После того проклятого вечера в клубе я пытался понять, зачем это сделал, ведь знал же, что она долго не будет одна и что в ее жизни периодически появляются мужики, с которыми она сначала практически неразлучна, а потом не знает, как отделаться. Даже и не ревновал особо, потому что, в отличие от малолетки, понимал, что она снова вляпалась не в свой вариант. Но этот ее новый мужик — он был явно из другой категории.

Плюс я злился на нее, как дурной, потому что игнор она так и не сняла, и у меня пропала хотя бы формальная возможность поддерживать с ней контакт и держать руку на пульсе.

В общем, меня тупо понесло.

Зато получил урок на всю жизнь — никогда не надо забывать с кем имеешь дело. Разницу в возрасте соплей не перешибешь, и даже у умненькой Алисы в ее двадцать четыре все равно в голове ветер. А там, где у женщины в башке сквозняки — у мужика начинается геморрой и простатит.

Я защелкиваю часы на запястье, одергиваю пиджак и выхожу из дома.

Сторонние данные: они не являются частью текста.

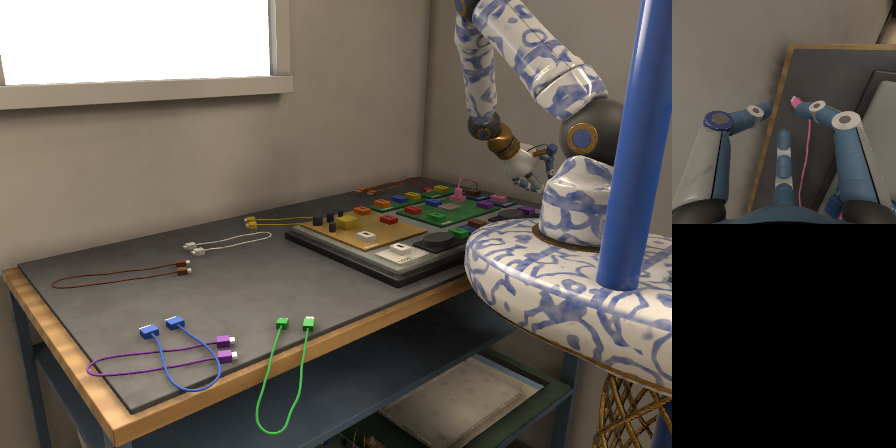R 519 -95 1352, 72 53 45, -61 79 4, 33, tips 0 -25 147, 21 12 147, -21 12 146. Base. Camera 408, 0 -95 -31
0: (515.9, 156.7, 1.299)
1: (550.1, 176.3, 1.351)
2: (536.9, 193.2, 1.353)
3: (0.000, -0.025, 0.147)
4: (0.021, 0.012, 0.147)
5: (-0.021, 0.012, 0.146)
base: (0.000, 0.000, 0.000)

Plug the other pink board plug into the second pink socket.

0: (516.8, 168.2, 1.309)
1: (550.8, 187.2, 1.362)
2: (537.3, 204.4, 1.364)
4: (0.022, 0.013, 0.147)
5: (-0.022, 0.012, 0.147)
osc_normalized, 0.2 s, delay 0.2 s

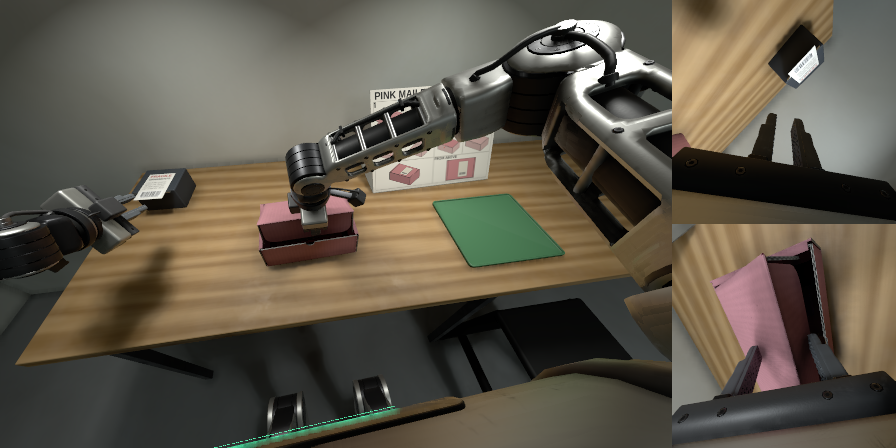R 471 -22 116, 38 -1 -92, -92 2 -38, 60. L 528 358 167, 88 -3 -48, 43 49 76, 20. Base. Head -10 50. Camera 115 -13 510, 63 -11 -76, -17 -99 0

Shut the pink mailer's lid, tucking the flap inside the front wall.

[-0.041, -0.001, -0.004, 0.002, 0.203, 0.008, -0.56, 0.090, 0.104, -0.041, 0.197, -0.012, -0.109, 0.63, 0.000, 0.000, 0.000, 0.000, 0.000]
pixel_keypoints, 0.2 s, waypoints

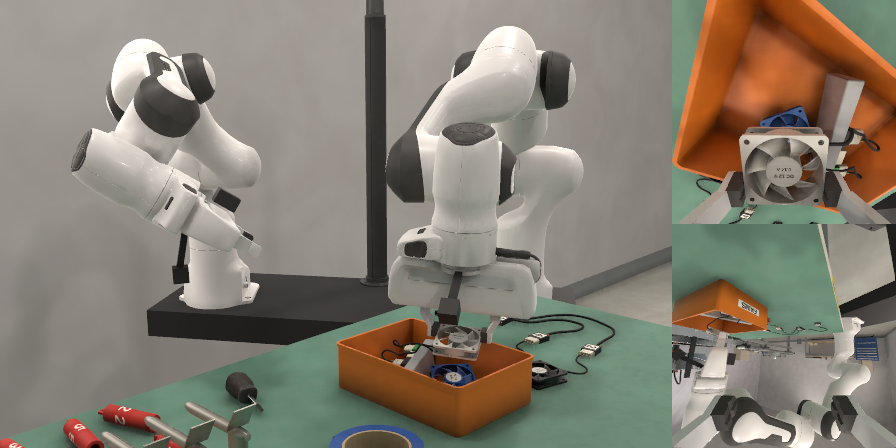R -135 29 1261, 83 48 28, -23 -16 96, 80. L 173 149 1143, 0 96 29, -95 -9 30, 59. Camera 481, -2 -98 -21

Мила подъедет уже в ресторан — мы так говорились. Хоть она и помогала все организовать, виделись мы всего пару раз по полчаса, и я сразу дал понять, что не настроен выяснять отношения. И она даже не возражала, что во избежание не нужных ни одному из нас иллюзий будет лучше, если все останется как есть. В подвешенном состоянии.

В ресторане заказан весь зал и, когда я приезжаю, Мила в компании администратора делает последний «пробег» по меню и делает последние указания. Все будет совсем не торжественно, но жена хочет показать, что старается так, чтобы если вдруг меня пожалует поздравить сам Владимир Владимирович — никто не ударит в грязь лицом.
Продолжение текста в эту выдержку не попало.